Повозка мчалась по ровной, как стол, дороге. За повозкой верхом скакала свита Нерона. А за свитой, напрягая все свои силы, бежали рабы, которые в нарушение приказа императора не покидать виллу, бросили её, потому что любили Августину и сейчас обливались слезами.

В крытой повозке находилась вольноотпущенница Отона. Он взял её с собой для здоровья.

Нерон, чтобы не тратить напрасно время на скуку, приказал девке раздеться и танцевать. А сам ударил по струнам кифары и запел постыдную песню. Девка начала кривляться телом. Это раззадорило Афрания. Он скинул с себя одежду и, повернувшись к Нерону той стороной тела, которая больше всего нравилась ему, стал двигать бёдрами, трясти ягодицами перед глазами императора. Отон тоже скинул с себя одежду, и они оба в такт игры кифары закрутили довольно ритмично и ловко задницами.
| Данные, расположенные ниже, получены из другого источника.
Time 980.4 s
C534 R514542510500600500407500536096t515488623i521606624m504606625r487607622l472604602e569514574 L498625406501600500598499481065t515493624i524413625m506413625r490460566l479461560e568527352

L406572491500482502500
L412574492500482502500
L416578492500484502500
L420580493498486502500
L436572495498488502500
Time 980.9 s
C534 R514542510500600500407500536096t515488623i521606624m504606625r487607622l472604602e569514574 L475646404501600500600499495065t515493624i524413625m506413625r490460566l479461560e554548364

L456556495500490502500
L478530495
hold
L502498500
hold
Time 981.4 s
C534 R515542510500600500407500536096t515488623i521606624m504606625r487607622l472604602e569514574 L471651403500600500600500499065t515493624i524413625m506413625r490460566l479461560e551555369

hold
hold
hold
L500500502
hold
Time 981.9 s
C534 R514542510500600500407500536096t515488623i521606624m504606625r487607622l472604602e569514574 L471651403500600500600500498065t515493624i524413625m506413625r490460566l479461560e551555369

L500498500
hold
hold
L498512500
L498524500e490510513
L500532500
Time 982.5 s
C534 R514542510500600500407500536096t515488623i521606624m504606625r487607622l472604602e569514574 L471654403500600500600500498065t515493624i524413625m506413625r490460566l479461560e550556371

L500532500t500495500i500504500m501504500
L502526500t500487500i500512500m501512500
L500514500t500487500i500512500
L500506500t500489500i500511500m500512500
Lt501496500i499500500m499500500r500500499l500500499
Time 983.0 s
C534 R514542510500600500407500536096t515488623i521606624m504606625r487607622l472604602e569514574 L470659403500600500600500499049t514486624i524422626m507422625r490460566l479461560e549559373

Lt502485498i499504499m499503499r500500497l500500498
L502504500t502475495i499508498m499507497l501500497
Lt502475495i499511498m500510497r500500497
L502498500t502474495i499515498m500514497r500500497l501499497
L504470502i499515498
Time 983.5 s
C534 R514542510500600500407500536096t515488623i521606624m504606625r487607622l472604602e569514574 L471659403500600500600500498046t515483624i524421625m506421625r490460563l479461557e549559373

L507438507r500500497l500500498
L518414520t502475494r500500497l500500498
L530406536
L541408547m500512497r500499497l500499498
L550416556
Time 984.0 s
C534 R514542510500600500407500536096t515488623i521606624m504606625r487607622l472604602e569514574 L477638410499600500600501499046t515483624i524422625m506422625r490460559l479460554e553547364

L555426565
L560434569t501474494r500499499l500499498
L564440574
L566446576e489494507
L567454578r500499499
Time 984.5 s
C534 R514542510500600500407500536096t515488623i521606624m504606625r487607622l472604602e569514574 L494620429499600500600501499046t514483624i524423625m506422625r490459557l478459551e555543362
Сцевин не решился раздеться, потому что у него на поясе висел кинжал. Сенека хлопал в ладоши и одобрительно смеялся. Между тем, Афраний и Отон, вращая перед лицом императора задницами и сладострастно вскрикивая, начали исполнять ранее приготовленный для Нерона танец соединения мужчины с мужчиной.

Сенаторы, скакавшие за повозкой, не веря своим ушам, приближались к ней и прислушивались. Император хохотал, пел и играл на кифаре. Звучали стоны, какие могли раздаваться только во время соединения.

Люди огромной толпой стояли вокруг виллы матери Нерона. Они затихли, при виде повозки, в которой звучали сладострастные крики, топот ног, бабий визг, звон струн кифары и пение императора. Он вышел на воздух с кифарой на плече, похохатывая, довольный танцами и хорошо проведённым временем. И остановился, нахмурился, потому что его мать была живой. Её окровавленную держали за руки два огромных центуриона, а голый, потерявший набедренную повязку, адмирал бил её палкой. Ему помогал Прокул. Рыча, они били палками Агриппину по голове, по груди. Центурионы с мечами бросались на людей, которые хотели прорваться к божественной матери. Когда люди увидели императора, они закричали: «Август, пощади мать!» И опустились на колени.

Нерон принял героическую позу и плотно сжал губы. Сцевина вырвало, и он, потеряв сознание, рухнул на свою съеденную пищу. Рвало и других сенаторов. При виде жуткой сцены, патриции, которые впереди легионов сражались лицом к лицу с хищными дикарями Германии, Британии, в эти минуты теряли сознание и валились на землю, как мёртвые. А два раба продолжали бить мать Нерона, уже слыша, что он был рядом и смотрел на их работу, желая отличиться перед ним. Из её разбитой головы текли по залитым кровью волосам белые мозги, а лицо было полностью уничтожено. Она тоже услышала, что рядом был её сын и, собрав все силы, крикнула центуриону:

– Поражай чрево!

Он вонзил в живот матери меч, а потом ударил в грудь.

Нерон торжественной мерной поступью Героя направился к убийцам его матери. Они всё ещё хрипели, жаждая продолжить битву.

Люди оцепенели. Сенаторы отворачивались, закрывали руками глаза, но обязаны были идти за Нероном. Их колотила дрожь от невиданного зрелища. Подобные зрелища актёры разыгрывали на сценах театров. И зрителям было скучно смотреть на игру, потому что всё было игрой. А здесь была жизнь. Но император продолжал играть. Он подошёл почти вплотную к голому адмиралу, принял героическую позу. Долго смотрел в глаза убийце, потом героическим жестом рук снял со своей шеи золотую с бриллиантами лепёшку. На ней был девиз. Его придумал сам Нерон. «За честь и мужество». Император медленным жестом надел лепёшку на шею убийце, в полной тишине, хотя вокруг были тысячи людей. Они не верили своим глазам.

– Ты настоящий мужчина! – громовым голосом, скупо двигая губами, крикнул сипло Нерон.

У адмирала брызнули слёзы от чувства любви к императору, от чувства благодарности. Он сильно ударил себя в грудь кулаком, залитым кровью матери императора, и ответно крикнул ликующим, счастливым голосом:

– Да, Август, я мужчина!

Прокул стоял рядом с адмиралом и смотрел на вторую лепёшку, что висела у Нерона на груди. На лепёшке мелкими чёрными бриллиантами была выложена надпись на латинском языке – «Честь превыше всего». Нерон снял с себя вторую лепёшку и надел её на шею Афрания, помня его великолепные движения ягодицами, постыдные пляски и танец соединения мужчины с мужчиной.